I have seen this cartoon drawing tutorial recommended by professional cartoonists more than once.
The Kola Superdeep Borehole was a project to dig as deep into the Earth’s crust as possible, just because. This is the perfect set-up for a horror novel. “In 1985, the Soviet Union began a project to dig deeper into the Earth’s crust than ever before. After 12 years and 7 miles, they unleashed something terrible…”
John Baez, as part of an interview with Luke Muelhauser and the Machine Intelligence Research Institute has written up his intellectual habits, which include learning as much as possible about everything, looking for gaps, compressing knowledge and climbing the ladder of abstraction, a list of questions for doing so, analogy charts, and keeping a list of open problems. It’s in the same class as works like Gian-Carlo Rota’s “Ten Lessons I wish had been Taught” and Richard Hamming’s “You and Your Research,” which are also good reads.

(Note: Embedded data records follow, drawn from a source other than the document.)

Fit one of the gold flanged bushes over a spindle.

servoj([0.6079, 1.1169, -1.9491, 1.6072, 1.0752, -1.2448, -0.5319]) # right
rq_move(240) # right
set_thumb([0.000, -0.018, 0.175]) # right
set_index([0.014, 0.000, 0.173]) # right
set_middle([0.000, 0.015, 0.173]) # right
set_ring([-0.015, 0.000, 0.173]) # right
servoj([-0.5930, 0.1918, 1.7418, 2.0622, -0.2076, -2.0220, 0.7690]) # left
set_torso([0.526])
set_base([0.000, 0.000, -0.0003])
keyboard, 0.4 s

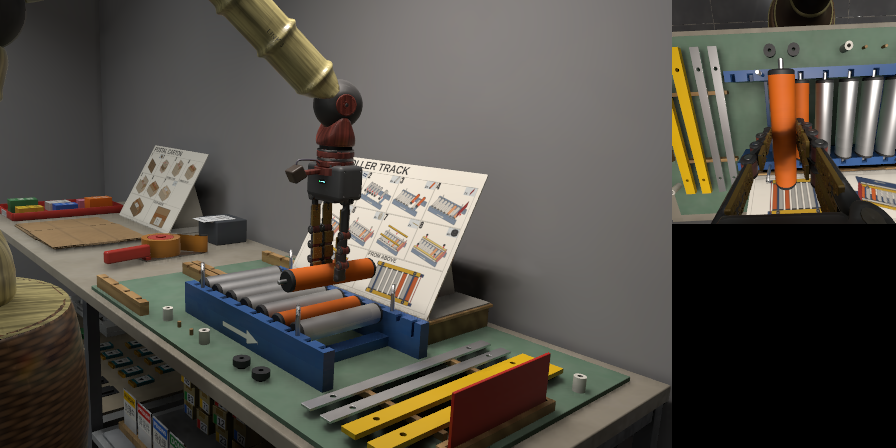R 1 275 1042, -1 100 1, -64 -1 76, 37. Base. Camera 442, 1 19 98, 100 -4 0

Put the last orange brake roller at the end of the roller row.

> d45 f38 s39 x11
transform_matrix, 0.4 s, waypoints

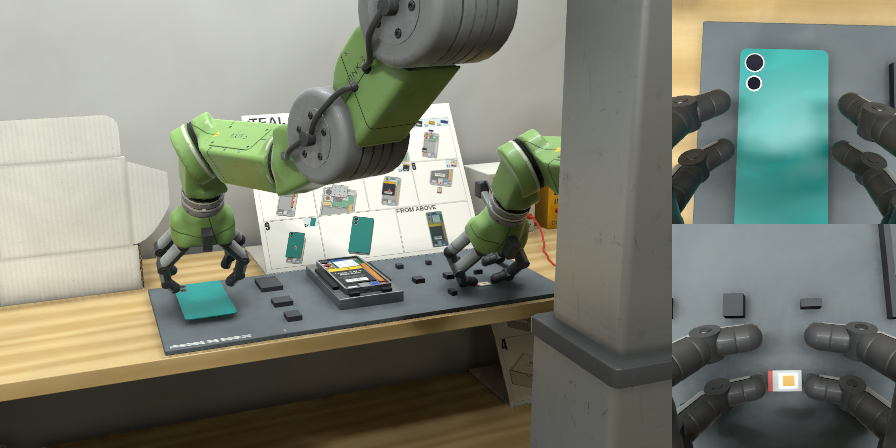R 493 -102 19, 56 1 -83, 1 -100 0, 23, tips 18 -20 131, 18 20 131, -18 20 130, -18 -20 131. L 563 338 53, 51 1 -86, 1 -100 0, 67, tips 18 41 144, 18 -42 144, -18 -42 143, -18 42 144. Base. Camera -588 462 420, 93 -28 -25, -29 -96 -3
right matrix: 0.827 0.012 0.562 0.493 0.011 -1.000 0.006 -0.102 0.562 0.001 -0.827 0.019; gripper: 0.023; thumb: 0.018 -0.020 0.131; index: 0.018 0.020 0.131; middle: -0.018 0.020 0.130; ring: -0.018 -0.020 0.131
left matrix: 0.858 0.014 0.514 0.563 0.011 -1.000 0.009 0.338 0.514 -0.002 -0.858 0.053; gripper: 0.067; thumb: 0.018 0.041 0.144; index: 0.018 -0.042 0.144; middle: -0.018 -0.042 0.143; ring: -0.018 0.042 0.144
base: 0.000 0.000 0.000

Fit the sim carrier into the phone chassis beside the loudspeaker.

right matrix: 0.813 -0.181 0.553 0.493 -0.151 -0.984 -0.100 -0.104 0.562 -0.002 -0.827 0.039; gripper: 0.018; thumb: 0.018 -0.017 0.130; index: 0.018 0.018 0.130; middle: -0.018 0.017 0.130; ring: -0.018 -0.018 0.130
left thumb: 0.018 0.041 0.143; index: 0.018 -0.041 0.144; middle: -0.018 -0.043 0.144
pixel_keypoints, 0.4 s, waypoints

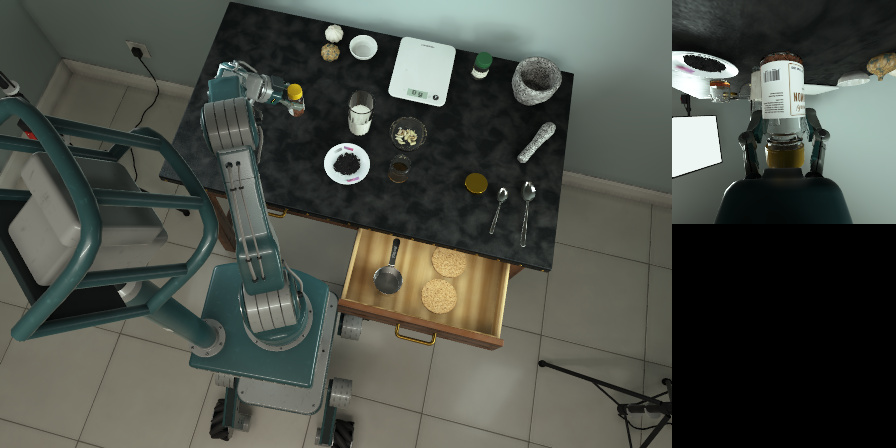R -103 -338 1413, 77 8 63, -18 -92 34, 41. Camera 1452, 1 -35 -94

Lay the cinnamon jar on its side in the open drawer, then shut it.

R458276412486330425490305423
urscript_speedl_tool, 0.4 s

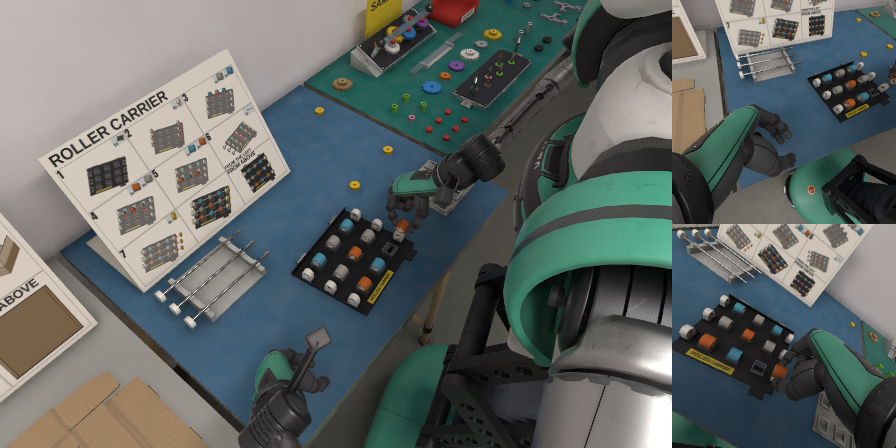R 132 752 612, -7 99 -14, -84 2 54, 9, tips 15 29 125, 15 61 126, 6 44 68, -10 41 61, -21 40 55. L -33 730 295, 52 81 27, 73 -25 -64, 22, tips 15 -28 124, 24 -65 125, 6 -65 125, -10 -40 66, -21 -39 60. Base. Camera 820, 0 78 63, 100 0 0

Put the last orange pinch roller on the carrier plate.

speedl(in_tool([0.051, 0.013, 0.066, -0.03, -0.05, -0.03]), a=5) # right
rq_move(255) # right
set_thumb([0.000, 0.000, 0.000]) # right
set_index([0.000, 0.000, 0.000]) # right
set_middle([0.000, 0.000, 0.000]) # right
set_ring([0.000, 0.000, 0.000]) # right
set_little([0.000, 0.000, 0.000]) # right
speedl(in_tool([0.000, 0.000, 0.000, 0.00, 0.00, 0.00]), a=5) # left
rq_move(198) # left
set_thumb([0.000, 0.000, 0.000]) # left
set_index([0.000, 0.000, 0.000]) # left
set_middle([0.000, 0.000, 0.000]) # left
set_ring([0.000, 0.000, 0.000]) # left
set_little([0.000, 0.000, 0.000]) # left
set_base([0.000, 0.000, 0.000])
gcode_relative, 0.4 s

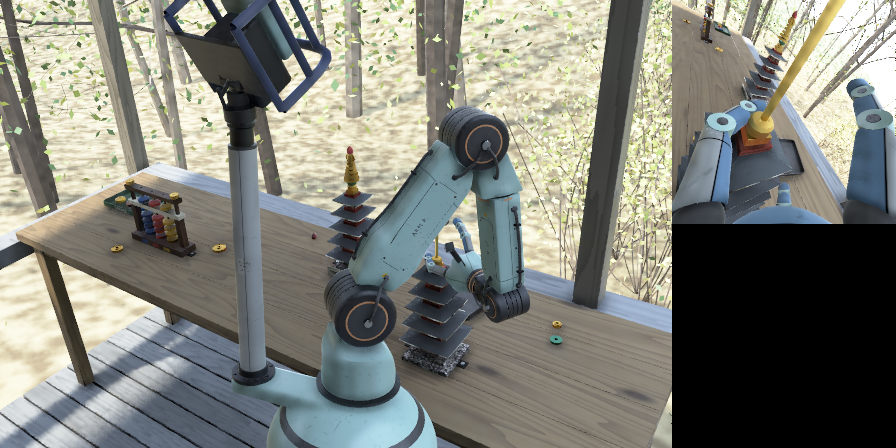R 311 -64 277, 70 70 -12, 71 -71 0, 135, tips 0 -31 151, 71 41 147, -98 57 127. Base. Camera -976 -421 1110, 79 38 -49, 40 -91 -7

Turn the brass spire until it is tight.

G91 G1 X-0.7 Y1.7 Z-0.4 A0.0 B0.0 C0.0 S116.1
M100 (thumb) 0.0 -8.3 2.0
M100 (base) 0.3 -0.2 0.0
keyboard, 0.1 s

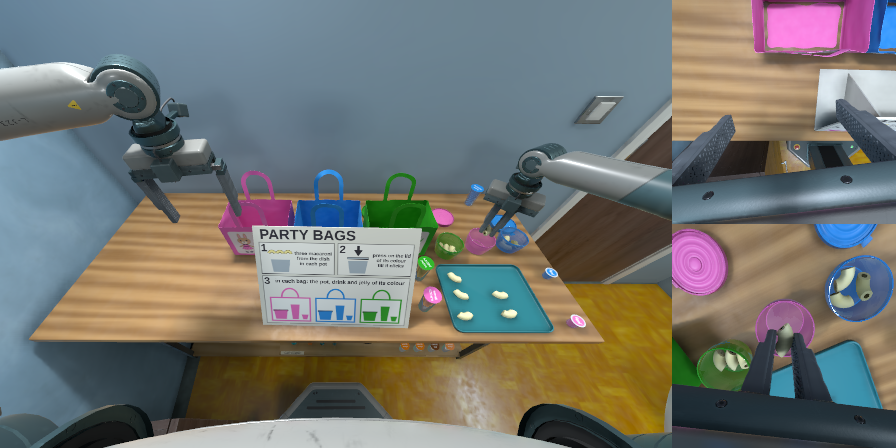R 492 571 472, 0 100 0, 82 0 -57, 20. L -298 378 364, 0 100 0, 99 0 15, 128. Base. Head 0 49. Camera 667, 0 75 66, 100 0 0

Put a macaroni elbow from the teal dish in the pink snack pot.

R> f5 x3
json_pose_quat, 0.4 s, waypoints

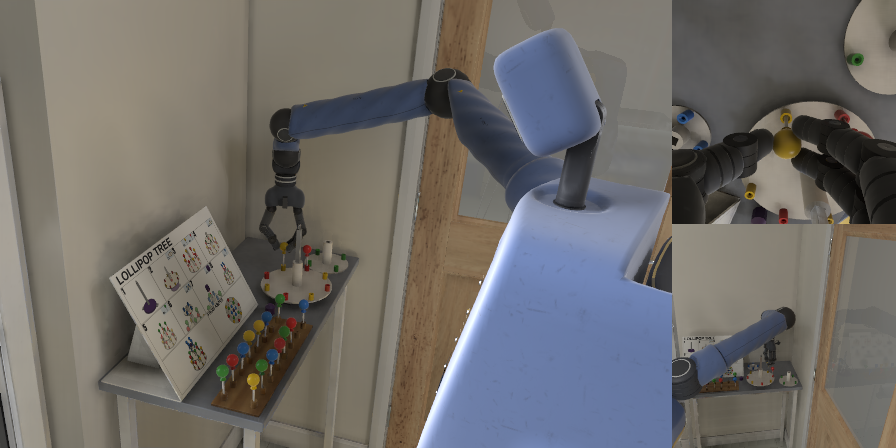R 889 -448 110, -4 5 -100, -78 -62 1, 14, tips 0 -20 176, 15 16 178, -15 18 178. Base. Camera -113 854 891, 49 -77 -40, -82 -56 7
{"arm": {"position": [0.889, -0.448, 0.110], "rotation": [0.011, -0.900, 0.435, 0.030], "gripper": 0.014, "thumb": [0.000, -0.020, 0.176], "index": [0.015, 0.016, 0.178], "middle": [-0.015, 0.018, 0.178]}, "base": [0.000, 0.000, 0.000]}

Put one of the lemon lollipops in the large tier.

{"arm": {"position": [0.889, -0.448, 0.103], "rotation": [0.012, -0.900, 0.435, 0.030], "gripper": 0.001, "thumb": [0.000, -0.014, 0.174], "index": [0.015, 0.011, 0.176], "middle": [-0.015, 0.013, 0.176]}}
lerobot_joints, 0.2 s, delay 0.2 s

Harvard alum proposes ditching academic freedom in favor of what she calls “academic justice.” In plain English, “people should be able to say whatever they like, so long as me and the rest of my gang of thugs agree with it.” Observe the now fashionable rhetorical technique of those on the far-left to coat their ham-handed attempts at limiting free speech with a social-justicey, pseudo-moral veneer — “I want more women in my field and open borders not because women and immigrants overwhelmingly support my politics, but because I’m such a caring person.”